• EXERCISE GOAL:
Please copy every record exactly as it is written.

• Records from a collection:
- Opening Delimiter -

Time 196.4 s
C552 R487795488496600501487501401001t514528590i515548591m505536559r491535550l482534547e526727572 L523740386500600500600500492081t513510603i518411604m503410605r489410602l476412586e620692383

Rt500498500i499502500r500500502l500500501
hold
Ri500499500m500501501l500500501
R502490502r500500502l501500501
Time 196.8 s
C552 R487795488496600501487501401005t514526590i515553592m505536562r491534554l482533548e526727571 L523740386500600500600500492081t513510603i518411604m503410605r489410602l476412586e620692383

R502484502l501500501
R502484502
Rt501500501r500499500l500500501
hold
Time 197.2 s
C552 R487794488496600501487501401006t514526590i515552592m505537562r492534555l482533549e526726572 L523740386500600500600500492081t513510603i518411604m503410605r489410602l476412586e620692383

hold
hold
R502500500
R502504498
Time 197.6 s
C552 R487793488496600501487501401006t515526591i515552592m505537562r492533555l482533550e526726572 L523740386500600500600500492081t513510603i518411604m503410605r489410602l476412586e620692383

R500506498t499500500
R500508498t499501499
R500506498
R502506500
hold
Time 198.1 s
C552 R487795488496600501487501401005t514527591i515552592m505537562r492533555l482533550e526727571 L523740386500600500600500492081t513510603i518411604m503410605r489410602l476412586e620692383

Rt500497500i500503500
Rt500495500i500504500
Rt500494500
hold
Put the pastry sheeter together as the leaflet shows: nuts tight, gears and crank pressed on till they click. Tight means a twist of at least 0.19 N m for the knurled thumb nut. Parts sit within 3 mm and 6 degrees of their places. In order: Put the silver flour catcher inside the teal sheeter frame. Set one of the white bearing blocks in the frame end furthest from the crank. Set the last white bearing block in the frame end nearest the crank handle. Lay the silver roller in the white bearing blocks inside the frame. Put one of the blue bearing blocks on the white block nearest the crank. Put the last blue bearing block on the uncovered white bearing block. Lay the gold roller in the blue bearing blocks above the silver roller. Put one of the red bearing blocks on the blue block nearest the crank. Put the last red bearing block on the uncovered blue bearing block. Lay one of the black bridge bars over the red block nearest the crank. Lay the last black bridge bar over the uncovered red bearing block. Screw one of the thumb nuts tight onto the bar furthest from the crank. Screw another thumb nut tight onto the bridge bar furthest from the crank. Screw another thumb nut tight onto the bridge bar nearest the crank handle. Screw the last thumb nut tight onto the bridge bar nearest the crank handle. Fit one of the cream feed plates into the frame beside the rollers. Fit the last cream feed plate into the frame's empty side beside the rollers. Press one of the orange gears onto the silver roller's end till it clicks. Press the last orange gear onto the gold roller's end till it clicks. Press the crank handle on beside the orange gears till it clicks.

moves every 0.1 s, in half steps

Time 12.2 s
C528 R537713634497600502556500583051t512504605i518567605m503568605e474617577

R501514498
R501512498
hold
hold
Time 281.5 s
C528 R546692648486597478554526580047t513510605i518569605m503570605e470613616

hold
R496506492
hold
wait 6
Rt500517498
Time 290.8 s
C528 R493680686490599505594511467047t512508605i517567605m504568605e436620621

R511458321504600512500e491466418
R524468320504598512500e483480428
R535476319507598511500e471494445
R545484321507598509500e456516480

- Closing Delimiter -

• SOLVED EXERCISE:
Time 196.4 s
C552 R487795488496600501487501401001t514528590i515548591m505536559r491535550l482534547e526727572 L523740386500600500600500492081t513510603i518411604m503410605r489410602l476412586e620692383

Rt500498500i499502500r500500502l500500501
hold
Ri500499500m500501501l500500501
R502490502r500500502l501500501
Time 196.8 s
C552 R487795488496600501487501401005t514526590i515553592m505536562r491534554l482533548e526727571 L523740386500600500600500492081t513510603i518411604m503410605r489410602l476412586e620692383

R502484502l501500501
R502484502
Rt501500501r500499500l500500501
hold
Time 197.2 s
C552 R487794488496600501487501401006t514526590i515552592m505537562r492534555l482533549e526726572 L523740386500600500600500492081t513510603i518411604m503410605r489410602l476412586e620692383

hold
hold
R502500500
R502504498
Time 197.6 s
C552 R487793488496600501487501401006t515526591i515552592m505537562r492533555l482533550e526726572 L523740386500600500600500492081t513510603i518411604m503410605r489410602l476412586e620692383

R500506498t499500500
R500508498t499501499
R500506498
R502506500
hold
Time 198.1 s
C552 R487795488496600501487501401005t514527591i515552592m505537562r492533555l482533550e526727571 L523740386500600500600500492081t513510603i518411604m503410605r489410602l476412586e620692383

Rt500497500i500503500
Rt500495500i500504500
Rt500494500
hold
Put the pastry sheeter together as the leaflet shows: nuts tight, gears and crank pressed on till they click. Tight means a twist of at least 0.19 N m for the knurled thumb nut. Parts sit within 3 mm and 6 degrees of their places. In order: Put the silver flour catcher inside the teal sheeter frame. Set one of the white bearing blocks in the frame end furthest from the crank. Set the last white bearing block in the frame end nearest the crank handle. Lay the silver roller in the white bearing blocks inside the frame. Put one of the blue bearing blocks on the white block nearest the crank. Put the last blue bearing block on the uncovered white bearing block. Lay the gold roller in the blue bearing blocks above the silver roller. Put one of the red bearing blocks on the blue block nearest the crank. Put the last red bearing block on the uncovered blue bearing block. Lay one of the black bridge bars over the red block nearest the crank. Lay the last black bridge bar over the uncovered red bearing block. Screw one of the thumb nuts tight onto the bar furthest from the crank. Screw another thumb nut tight onto the bridge bar furthest from the crank. Screw another thumb nut tight onto the bridge bar nearest the crank handle. Screw the last thumb nut tight onto the bridge bar nearest the crank handle. Fit one of the cream feed plates into the frame beside the rollers. Fit the last cream feed plate into the frame's empty side beside the rollers. Press one of the orange gears onto the silver roller's end till it clicks. Press the last orange gear onto the gold roller's end till it clicks. Press the crank handle on beside the orange gears till it clicks.

moves every 0.1 s, in half steps

Time 12.2 s
C528 R537713634497600502556500583051t512504605i518567605m503568605e474617577

R501514498
R501512498
hold
hold
Time 281.5 s
C528 R546692648486597478554526580047t513510605i518569605m503570605e470613616

hold
R496506492
hold
wait 6
Rt500517498
Time 290.8 s
C528 R493680686490599505594511467047t512508605i517567605m504568605e436620621

R511458321504600512500e491466418
R524468320504598512500e483480428
R535476319507598511500e471494445
R545484321507598509500e456516480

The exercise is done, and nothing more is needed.